LeetCode_160. Intersection of Two Linked Lists
2024-08-31 05:01:37
160. Intersection of Two Linked Lists
Easy
Write a program to find the node at which the intersection of two singly linked lists begins.
For example, the following two linked lists:
begin to intersect at node c1.
Example 1:
Input: intersectVal = 8, listA = [4,1,8,4,5], listB = [5,0,1,8,4,5], skipA = 2, skipB = 3
Output: Reference of the node with value = 8
Input Explanation: The intersected node's value is 8 (note that this must not be 0 if the two lists intersect). From the head of A, it reads as [4,1,8,4,5]. From the head of B, it reads as [5,0,1,8,4,5]. There are 2 nodes before the intersected node in A; There are 3 nodes before the intersected node in B.
Example 2:
Input: intersectVal = 2, listA = [0,9,1,2,4], listB = [3,2,4], skipA = 3, skipB = 1
Output: Reference of the node with value = 2
Input Explanation: The intersected node's value is 2 (note that this must not be 0 if the two lists intersect). From the head of A, it reads as [0,9,1,2,4]. From the head of B, it reads as [3,2,4]. There are 3 nodes before the intersected node in A; There are 1 node before the intersected node in B.
Example 3:
Input: intersectVal = 0, listA = [2,6,4], listB = [1,5], skipA = 3, skipB = 2
Output: null
Input Explanation: From the head of A, it reads as [2,6,4]. From the head of B, it reads as [1,5]. Since the two lists do not intersect, intersectVal must be 0, while skipA and skipB can be arbitrary values.
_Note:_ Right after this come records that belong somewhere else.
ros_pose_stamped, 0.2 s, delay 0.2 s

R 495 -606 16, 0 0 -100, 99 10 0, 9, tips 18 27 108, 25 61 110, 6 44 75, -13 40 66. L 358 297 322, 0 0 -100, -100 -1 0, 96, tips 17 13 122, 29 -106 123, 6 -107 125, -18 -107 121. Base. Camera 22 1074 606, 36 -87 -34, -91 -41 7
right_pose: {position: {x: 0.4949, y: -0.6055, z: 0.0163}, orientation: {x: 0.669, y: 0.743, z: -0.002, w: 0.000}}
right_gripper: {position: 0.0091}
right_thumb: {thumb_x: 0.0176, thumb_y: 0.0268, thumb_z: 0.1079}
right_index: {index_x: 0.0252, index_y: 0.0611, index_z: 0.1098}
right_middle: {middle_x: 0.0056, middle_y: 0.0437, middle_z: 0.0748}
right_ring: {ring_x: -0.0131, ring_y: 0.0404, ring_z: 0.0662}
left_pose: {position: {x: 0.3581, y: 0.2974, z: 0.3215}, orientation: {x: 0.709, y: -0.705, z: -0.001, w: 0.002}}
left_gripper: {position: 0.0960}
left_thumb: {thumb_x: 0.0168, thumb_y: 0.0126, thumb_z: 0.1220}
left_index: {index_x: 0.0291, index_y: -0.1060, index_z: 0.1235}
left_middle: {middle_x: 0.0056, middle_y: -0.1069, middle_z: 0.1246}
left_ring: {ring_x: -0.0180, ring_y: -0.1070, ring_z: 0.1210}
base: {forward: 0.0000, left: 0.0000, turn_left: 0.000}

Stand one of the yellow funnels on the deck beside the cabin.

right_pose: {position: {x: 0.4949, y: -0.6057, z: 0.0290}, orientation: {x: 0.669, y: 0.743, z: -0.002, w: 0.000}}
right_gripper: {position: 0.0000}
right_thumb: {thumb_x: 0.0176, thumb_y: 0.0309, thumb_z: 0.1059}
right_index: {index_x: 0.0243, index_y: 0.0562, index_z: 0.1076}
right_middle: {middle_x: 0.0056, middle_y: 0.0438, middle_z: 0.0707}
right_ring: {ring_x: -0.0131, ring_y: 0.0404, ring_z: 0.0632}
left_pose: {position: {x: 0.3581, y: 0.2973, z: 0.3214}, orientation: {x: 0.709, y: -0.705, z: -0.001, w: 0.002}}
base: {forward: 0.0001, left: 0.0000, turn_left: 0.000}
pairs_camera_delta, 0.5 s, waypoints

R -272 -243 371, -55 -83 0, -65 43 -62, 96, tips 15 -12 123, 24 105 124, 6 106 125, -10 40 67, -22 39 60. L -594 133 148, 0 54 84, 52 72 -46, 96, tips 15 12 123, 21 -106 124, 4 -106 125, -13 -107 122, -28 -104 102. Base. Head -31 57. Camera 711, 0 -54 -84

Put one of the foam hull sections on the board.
Explanation: The two lists do not intersect, so return null.
Notes:
- If the two linked lists have no intersection at all, return
null
. - The linked lists must retain their original structure after the function returns.
- You may assume there are no cycles anywhere in the entire linked structure.
- Your code should preferably run in O(n) time and use only O(1) memory.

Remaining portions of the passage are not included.